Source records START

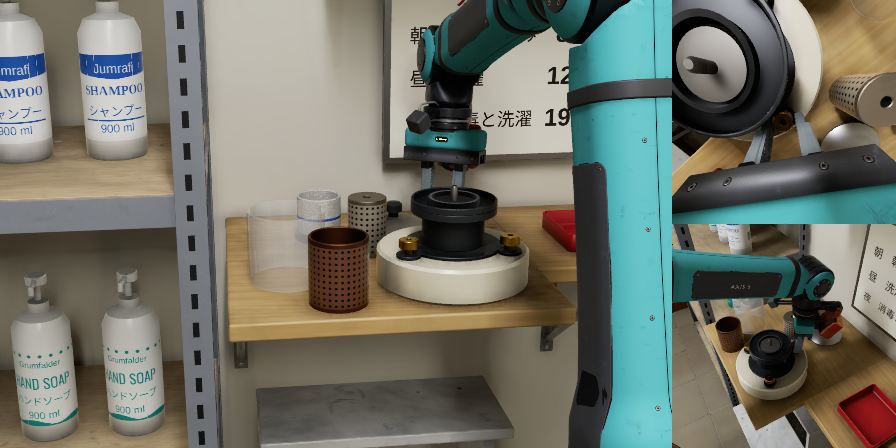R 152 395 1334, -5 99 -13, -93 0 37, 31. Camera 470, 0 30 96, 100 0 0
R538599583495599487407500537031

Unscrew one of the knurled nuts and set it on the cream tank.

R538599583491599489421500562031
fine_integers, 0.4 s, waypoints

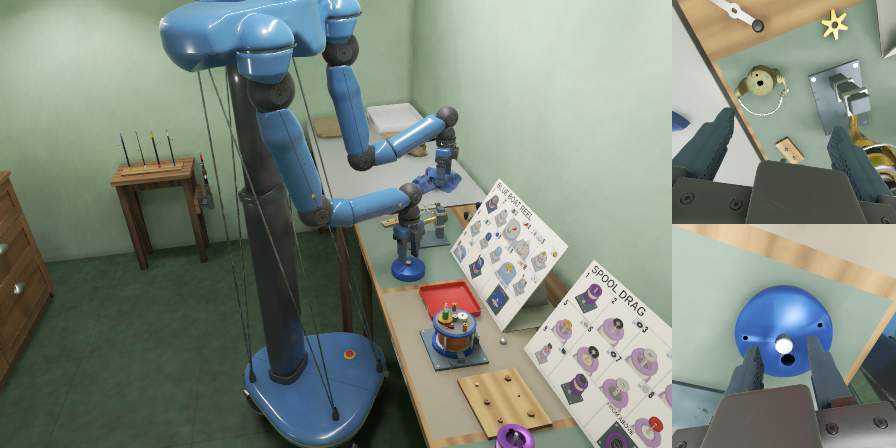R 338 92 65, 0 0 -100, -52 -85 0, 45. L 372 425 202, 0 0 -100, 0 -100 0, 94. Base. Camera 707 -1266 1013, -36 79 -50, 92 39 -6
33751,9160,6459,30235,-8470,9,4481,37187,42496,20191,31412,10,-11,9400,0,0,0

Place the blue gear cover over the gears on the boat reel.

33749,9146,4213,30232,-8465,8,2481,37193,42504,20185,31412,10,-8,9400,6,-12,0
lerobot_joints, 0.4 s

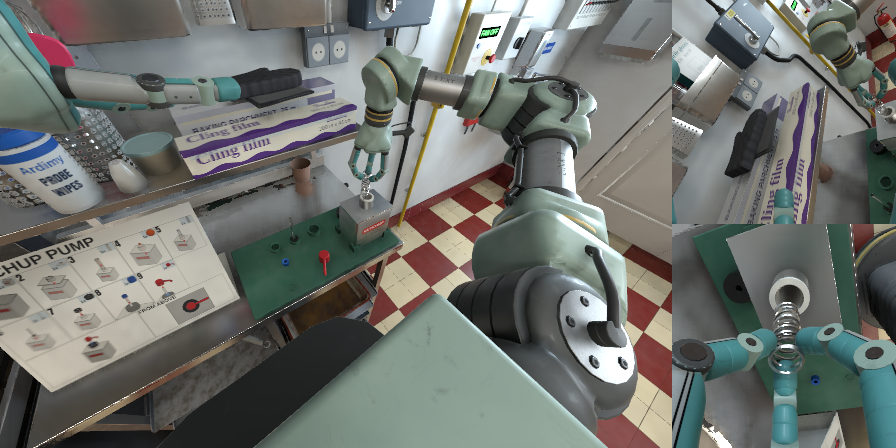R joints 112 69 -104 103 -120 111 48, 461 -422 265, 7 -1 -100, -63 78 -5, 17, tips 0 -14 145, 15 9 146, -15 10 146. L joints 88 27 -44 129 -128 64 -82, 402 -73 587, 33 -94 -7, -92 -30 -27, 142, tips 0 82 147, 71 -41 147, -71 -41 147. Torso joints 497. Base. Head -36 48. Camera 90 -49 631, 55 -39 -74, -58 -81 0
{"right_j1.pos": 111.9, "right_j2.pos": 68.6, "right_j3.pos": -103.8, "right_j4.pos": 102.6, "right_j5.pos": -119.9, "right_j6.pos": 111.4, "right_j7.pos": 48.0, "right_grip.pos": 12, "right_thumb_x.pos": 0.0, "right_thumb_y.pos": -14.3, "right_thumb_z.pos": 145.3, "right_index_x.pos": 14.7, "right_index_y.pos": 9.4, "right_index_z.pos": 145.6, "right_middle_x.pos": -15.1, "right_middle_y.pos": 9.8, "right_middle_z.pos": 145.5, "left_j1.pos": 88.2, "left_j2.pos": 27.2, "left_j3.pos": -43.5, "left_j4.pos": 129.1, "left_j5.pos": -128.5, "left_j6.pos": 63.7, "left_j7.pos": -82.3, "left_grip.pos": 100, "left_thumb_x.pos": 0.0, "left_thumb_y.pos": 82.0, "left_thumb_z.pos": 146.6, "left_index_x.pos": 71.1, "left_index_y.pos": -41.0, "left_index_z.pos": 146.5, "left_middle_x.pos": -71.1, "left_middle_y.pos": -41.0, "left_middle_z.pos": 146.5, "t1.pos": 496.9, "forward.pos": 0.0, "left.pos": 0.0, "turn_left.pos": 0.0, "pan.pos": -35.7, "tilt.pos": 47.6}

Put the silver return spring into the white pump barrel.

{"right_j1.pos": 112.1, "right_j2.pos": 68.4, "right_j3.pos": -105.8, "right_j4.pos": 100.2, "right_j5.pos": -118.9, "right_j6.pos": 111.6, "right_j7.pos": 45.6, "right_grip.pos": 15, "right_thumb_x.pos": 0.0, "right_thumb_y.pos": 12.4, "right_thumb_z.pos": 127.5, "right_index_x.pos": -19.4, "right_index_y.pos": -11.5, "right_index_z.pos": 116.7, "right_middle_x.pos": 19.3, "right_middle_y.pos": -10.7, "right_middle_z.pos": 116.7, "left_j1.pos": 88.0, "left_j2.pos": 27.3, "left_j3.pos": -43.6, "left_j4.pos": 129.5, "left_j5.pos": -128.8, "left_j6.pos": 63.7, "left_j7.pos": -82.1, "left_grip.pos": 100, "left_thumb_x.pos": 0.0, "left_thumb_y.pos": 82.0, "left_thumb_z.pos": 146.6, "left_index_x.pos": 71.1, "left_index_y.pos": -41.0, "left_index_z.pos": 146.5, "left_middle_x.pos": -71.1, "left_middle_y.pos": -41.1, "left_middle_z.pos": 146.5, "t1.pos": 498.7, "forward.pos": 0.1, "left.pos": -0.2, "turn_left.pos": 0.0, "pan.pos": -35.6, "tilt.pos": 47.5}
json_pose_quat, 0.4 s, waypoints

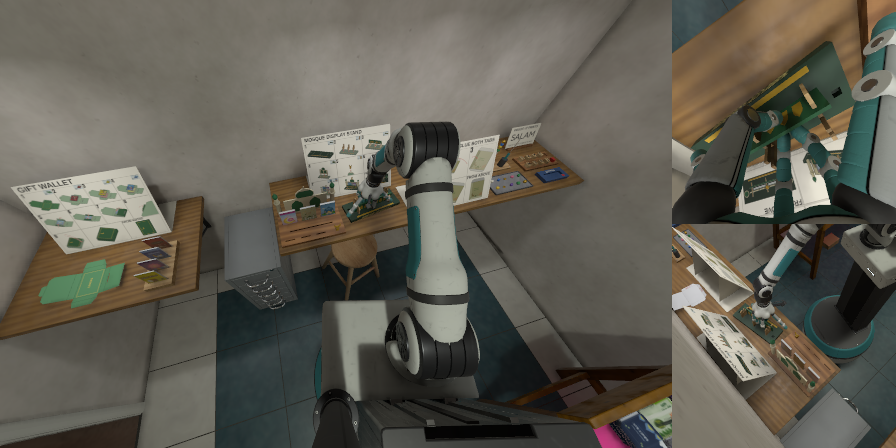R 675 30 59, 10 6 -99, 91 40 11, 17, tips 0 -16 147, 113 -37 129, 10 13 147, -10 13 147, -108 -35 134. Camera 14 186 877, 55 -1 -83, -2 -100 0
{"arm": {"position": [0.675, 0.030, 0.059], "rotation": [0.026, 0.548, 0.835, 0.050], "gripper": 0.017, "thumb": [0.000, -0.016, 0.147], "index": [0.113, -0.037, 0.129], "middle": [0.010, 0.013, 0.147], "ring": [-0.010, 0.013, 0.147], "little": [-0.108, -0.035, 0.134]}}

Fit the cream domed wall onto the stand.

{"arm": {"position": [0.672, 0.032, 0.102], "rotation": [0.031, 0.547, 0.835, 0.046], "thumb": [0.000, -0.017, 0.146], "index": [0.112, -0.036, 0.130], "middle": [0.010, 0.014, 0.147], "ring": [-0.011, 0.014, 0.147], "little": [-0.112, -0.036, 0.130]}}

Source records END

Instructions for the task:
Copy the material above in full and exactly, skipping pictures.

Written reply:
R 152 395 1334, -5 99 -13, -93 0 37, 31. Camera 470, 0 30 96, 100 0 0
R538599583495599487407500537031

Unscrew one of the knurled nuts and set it on the cream tank.

R538599583491599489421500562031
fine_integers, 0.4 s, waypoints

R 338 92 65, 0 0 -100, -52 -85 0, 45. L 372 425 202, 0 0 -100, 0 -100 0, 94. Base. Camera 707 -1266 1013, -36 79 -50, 92 39 -6
33751,9160,6459,30235,-8470,9,4481,37187,42496,20191,31412,10,-11,9400,0,0,0

Place the blue gear cover over the gears on the boat reel.

33749,9146,4213,30232,-8465,8,2481,37193,42504,20185,31412,10,-8,9400,6,-12,0
lerobot_joints, 0.4 s

R joints 112 69 -104 103 -120 111 48, 461 -422 265, 7 -1 -100, -63 78 -5, 17, tips 0 -14 145, 15 9 146, -15 10 146. L joints 88 27 -44 129 -128 64 -82, 402 -73 587, 33 -94 -7, -92 -30 -27, 142, tips 0 82 147, 71 -41 147, -71 -41 147. Torso joints 497. Base. Head -36 48. Camera 90 -49 631, 55 -39 -74, -58 -81 0
{"right_j1.pos": 111.9, "right_j2.pos": 68.6, "right_j3.pos": -103.8, "right_j4.pos": 102.6, "right_j5.pos": -119.9, "right_j6.pos": 111.4, "right_j7.pos": 48.0, "right_grip.pos": 12, "right_thumb_x.pos": 0.0, "right_thumb_y.pos": -14.3, "right_thumb_z.pos": 145.3, "right_index_x.pos": 14.7, "right_index_y.pos": 9.4, "right_index_z.pos": 145.6, "right_middle_x.pos": -15.1, "right_middle_y.pos": 9.8, "right_middle_z.pos": 145.5, "left_j1.pos": 88.2, "left_j2.pos": 27.2, "left_j3.pos": -43.5, "left_j4.pos": 129.1, "left_j5.pos": -128.5, "left_j6.pos": 63.7, "left_j7.pos": -82.3, "left_grip.pos": 100, "left_thumb_x.pos": 0.0, "left_thumb_y.pos": 82.0, "left_thumb_z.pos": 146.6, "left_index_x.pos": 71.1, "left_index_y.pos": -41.0, "left_index_z.pos": 146.5, "left_middle_x.pos": -71.1, "left_middle_y.pos": -41.0, "left_middle_z.pos": 146.5, "t1.pos": 496.9, "forward.pos": 0.0, "left.pos": 0.0, "turn_left.pos": 0.0, "pan.pos": -35.7, "tilt.pos": 47.6}

Put the silver return spring into the white pump barrel.

{"right_j1.pos": 112.1, "right_j2.pos": 68.4, "right_j3.pos": -105.8, "right_j4.pos": 100.2, "right_j5.pos": -118.9, "right_j6.pos": 111.6, "right_j7.pos": 45.6, "right_grip.pos": 15, "right_thumb_x.pos": 0.0, "right_thumb_y.pos": 12.4, "right_thumb_z.pos": 127.5, "right_index_x.pos": -19.4, "right_index_y.pos": -11.5, "right_index_z.pos": 116.7, "right_middle_x.pos": 19.3, "right_middle_y.pos": -10.7, "right_middle_z.pos": 116.7, "left_j1.pos": 88.0, "left_j2.pos": 27.3, "left_j3.pos": -43.6, "left_j4.pos": 129.5, "left_j5.pos": -128.8, "left_j6.pos": 63.7, "left_j7.pos": -82.1, "left_grip.pos": 100, "left_thumb_x.pos": 0.0, "left_thumb_y.pos": 82.0, "left_thumb_z.pos": 146.6, "left_index_x.pos": 71.1, "left_index_y.pos": -41.0, "left_index_z.pos": 146.5, "left_middle_x.pos": -71.1, "left_middle_y.pos": -41.1, "left_middle_z.pos": 146.5, "t1.pos": 498.7, "forward.pos": 0.1, "left.pos": -0.2, "turn_left.pos": 0.0, "pan.pos": -35.6, "tilt.pos": 47.5}
json_pose_quat, 0.4 s, waypoints

R 675 30 59, 10 6 -99, 91 40 11, 17, tips 0 -16 147, 113 -37 129, 10 13 147, -10 13 147, -108 -35 134. Camera 14 186 877, 55 -1 -83, -2 -100 0
{"arm": {"position": [0.675, 0.030, 0.059], "rotation": [0.026, 0.548, 0.835, 0.050], "gripper": 0.017, "thumb": [0.000, -0.016, 0.147], "index": [0.113, -0.037, 0.129], "middle": [0.010, 0.013, 0.147], "ring": [-0.010, 0.013, 0.147], "little": [-0.108, -0.035, 0.134]}}

Fit the cream domed wall onto the stand.

{"arm": {"position": [0.672, 0.032, 0.102], "rotation": [0.031, 0.547, 0.835, 0.046], "thumb": [0.000, -0.017, 0.146], "index": [0.112, -0.036, 0.130], "middle": [0.010, 0.014, 0.147], "ring": [-0.011, 0.014, 0.147], "little": [-0.112, -0.036, 0.130]}}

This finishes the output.